Safety engineers discuss future of OSHA with Obama's team
Officials from the American Society of Safety Engineers met with the new administration to discuss its key concerns about the future of the Occupational Safety and Health Administration.
The group offered suggestions on a variety of issues ranging from rulemaking to strengthening support for state OSHA programs. To head federal safety and health agencies, ASSE officials urged the Obama administration to select individuals who have the leadership capabilities to build relationships across the spectrum of occupational safety and health stakeholders.
According to the group, the new administration should:
- Examine how OSHA standards are pursued. ASSE officials said OSHA should lead efforts to develop cooperative mechanisms to help counter the division that has limited the agency's ability to update standards and permissible exposure limits.
- Advance risk-based safety and health management approaches. According to the group, OSHA should encourage employers to take proactive responsibility for safety and health through risk-based regulatory approaches and compliance assistance resources. Europe, Japan, China and committed U.S. employers already use such approaches. ASSE officials said OSHA is falling behind the world in not incorporating risk-based safety and health management approaches.
- Understand that OSHA can help U.S. companies save jobs. Officials said rulemaking on global harmonization of hazard communications will help U.S. employers compete across the globe and should be completed. An engaged OSHA can help ensure occupational safety and health issues are addressed fully in U.S. trade agreements, the group said.
- Continue to support cooperative programs. The group said that initiatives, such as the Voluntary Protection Program and OSHA alliances, continue to advance employer understanding that safe workplaces save lives and positively impact an employer's bottom line.
- Allow third-party safety audits. The ASSE said it supports extending OSHA effectiveness by establishing a program to allow third-party safety audits of companies under strict requirements to ensure professionalism and maximize effect, thereby expanding the agency's reach beyond the limits of its current enforcement and cooperative programs.
- Keep an open mind regarding ergonomics regulation. If ergonomics emerges as a regulatory goal, officials said the ASSE will not be able to support a prescriptive approach. The group said its members' knowledge and experience indicate that ergonomic problems are addressed through specific job and workplace fixes. Any approach to ergonomics must be risk-based, encourage cooperation, and avoid prescriptive, one-size-fits-all solutions that cannot work, officials said.
- Harmonize with voluntary consensus standards. Officials said OSHA should increase its participation level in the voluntary consensus standard community and comply fully with the Technology Transfer Act's mandate to consider consensus standards when engaged in rulemaking. Use of such standards, the group said, will help expedite rulemaking and keep pace with current safety practices.

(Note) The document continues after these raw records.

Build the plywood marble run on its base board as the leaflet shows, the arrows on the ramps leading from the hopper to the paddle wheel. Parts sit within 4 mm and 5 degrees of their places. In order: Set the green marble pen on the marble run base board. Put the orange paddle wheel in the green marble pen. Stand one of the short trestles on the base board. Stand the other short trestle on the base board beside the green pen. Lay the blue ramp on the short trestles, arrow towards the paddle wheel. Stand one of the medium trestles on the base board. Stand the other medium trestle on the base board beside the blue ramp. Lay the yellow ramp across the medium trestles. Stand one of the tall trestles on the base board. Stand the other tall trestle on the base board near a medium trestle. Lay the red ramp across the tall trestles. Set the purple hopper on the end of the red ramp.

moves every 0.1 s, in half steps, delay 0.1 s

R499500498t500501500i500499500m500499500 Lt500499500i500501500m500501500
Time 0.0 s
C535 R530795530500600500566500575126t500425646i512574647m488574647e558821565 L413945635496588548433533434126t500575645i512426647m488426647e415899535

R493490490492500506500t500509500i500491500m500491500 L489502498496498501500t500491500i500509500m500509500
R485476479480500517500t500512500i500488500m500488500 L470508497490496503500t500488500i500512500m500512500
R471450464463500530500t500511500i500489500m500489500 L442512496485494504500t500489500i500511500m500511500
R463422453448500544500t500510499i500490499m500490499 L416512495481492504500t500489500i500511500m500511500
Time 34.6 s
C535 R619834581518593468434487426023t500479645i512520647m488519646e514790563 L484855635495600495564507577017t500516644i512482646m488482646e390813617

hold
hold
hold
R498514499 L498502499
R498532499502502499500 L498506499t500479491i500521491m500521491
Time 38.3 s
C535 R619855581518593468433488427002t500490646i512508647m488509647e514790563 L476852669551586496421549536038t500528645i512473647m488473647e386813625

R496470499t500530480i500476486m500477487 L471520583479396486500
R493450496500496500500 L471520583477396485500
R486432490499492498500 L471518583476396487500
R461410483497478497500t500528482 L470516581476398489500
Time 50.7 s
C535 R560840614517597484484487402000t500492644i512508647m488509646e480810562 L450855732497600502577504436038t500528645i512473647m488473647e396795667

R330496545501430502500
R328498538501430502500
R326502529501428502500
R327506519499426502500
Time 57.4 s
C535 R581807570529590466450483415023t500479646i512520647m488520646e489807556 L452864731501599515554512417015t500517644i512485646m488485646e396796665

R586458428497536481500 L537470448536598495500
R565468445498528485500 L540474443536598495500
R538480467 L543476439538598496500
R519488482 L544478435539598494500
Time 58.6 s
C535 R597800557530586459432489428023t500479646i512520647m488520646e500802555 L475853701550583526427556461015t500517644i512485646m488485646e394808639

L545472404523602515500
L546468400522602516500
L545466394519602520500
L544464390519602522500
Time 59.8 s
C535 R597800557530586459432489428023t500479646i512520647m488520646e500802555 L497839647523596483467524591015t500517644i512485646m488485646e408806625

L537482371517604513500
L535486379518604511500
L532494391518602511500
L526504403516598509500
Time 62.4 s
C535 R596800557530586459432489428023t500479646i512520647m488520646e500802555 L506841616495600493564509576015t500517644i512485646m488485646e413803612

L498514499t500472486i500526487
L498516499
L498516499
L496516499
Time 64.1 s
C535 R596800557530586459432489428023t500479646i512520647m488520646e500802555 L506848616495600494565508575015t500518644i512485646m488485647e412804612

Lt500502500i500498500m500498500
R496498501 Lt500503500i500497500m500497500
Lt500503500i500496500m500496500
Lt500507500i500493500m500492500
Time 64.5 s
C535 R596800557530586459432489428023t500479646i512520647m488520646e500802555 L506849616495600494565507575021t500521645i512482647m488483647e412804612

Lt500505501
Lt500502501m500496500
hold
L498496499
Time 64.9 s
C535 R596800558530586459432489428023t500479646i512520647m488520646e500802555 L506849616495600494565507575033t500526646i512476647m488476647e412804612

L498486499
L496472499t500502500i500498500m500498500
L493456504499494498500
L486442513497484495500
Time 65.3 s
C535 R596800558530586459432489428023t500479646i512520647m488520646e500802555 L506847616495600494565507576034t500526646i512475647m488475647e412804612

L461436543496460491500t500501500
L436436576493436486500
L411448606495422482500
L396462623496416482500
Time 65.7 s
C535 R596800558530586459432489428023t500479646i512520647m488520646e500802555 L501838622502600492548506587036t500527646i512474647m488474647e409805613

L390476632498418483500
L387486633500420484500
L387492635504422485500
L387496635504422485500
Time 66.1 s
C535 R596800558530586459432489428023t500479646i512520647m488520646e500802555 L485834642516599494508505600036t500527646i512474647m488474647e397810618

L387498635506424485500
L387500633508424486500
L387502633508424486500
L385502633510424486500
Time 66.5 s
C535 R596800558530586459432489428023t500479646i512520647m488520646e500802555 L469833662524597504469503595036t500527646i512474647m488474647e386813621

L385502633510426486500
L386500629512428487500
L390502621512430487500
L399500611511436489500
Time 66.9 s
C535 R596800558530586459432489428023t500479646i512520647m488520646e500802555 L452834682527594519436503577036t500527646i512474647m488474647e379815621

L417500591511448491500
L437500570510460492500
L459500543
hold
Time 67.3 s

- Focus on transportation-related fatalities. Transportation-related deaths continue to be the leading cause of workplace fatalities in the United States. According to the ASSE, OSHA should examine its current efforts and engage employers, employees, and other federal agencies to create an emphasis on addressing this problem.
- Cooperate with NIOSH. The group said OSHA's relationship with the National Institute for Occupational Safety and Health envisioned by the 1970 Occupational Safety and Health Act should be increased so that NIOSH's work -- including key safety, health and environmental research -- can support and contribute to OSHA's standards and other activities.
- Improve support for state programs. The ASSE said OSHA's ability to support and encourage state program effectiveness must be strengthened.